Год уходил за годом, а дому все, казалось, нипочем: даже зима не могла соскоблить с него блеска, дым по-прежнему жирно висел над горой, а калитка, ворота и двери пахли всегда то ли свежей сосной, то ли взрытой колесами глиной. Дом был настолько недвижен, что без сомнения таил в себе какое-то движение, отголоски которого порой докатывались до аульчан возникавшими из-под самой земли мудреными слухами, поверить в которые было так же непросто и глупо, как и не верить им вовсе, А потому оставалось лишь опасаться и ждать, уповая на лучшее, но, как водится, готовясь к иному — дурному и худшему. Другими словами, следить. Ну а следить, конечно, умели.
Какое-то время соседи уверяли, что по ночам им мешают шаги. Будто ходили они кругами, начинаясь всякий раз за стеной, а потом удалялись по ней на двойную общую крышу, чтобы затем вернуться с другой стороны на гулкий тревогою пол и снова мерно приблизиться к недремлющему слуху тех, кто на несколько месяцев потерял всякий покой. Шаги не смолкали даже тогда, когда сосед взбирался с ружьем по лестнице наверх и освещал лучиной обманчивую пустоту. Они исчезали с рассветом. Едва пробуждалось солнце, как они с шарканьем удалялись из уставшего страха, чтобы уже следующей ночью посетить его вновь.
Страдания прекратились лишь тогда, когда как-то поутру, на исходе влажной весны, едва соседи сомкнули глаза, за забором раздалась пальба. Выскочив из дому, они увидели быстро собирающуюся толпу и с удивлением узнали, что у жены Тугана только что, четверть часа назад, родился первенец. По ходу шума выяснилось, что она мучилась родами всю прошлую ночь, непрерывно голося что есть мочи, о чем охотно свидетельствовал растроганный батюшка, за которым помчался Цоцко в Алагир ближе к вечеру, когда брат его не на шутку испугался и пошел против воли отца, который, насколько было в ауле известно, на любую бороду в рясе смотрел не иначе как на шарлатана, продающего воздух по цене молока. Так что покуда святой отец не уехал — изрядно испив перед тем даровой араки, чей жар пробудил в нем внезапный поток задорных и не слишком пристойных сану песен, — новоявленный дед и не спустился поглядеть на внука. А когда все-таки вышел к народу, заглянул в колыбель и спросил:
— Какой из отцов его так обслюнявил — небесный или тот, что за ним посылал? Кто бы ни был — хорошо бы прокипятить…
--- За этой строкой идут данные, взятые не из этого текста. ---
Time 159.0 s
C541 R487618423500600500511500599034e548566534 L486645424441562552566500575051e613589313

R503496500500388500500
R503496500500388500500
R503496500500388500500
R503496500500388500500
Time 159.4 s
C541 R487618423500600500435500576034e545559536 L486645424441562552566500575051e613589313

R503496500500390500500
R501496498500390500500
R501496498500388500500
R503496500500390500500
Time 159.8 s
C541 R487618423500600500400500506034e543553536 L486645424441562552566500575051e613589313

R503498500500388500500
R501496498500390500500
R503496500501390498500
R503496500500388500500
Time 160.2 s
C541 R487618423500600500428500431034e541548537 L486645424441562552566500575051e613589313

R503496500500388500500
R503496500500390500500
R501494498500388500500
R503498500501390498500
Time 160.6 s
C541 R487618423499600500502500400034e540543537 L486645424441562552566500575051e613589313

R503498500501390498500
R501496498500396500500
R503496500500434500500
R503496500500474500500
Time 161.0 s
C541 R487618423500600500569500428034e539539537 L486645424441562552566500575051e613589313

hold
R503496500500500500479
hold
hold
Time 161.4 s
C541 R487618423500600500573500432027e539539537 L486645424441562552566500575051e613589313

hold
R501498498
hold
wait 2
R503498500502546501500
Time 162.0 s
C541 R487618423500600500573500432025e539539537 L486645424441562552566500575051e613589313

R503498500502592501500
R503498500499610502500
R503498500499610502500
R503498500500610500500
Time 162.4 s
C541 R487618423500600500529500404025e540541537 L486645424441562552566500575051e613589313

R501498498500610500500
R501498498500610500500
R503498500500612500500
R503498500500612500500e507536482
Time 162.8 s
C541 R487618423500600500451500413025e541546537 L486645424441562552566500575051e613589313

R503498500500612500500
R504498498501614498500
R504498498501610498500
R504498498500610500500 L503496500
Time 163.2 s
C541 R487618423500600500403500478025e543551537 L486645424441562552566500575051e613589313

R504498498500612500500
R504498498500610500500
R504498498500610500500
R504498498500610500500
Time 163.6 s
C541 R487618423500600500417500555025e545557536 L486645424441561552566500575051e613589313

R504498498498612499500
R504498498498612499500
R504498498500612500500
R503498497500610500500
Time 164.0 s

И ушел, не подняв поднесенного рога. Проводив взглядами его спину, гости уставились на молодого отца. Лицо у того было такое, будто ему секунду назад защемили клещами оба детородных кулачка. Отчего-то вдруг всем сделалось стыдно, так что настоящего веселья, как ни вызывали его затем самоотверженной пьянкой, опять не вышло. Одна удручающая сонливость…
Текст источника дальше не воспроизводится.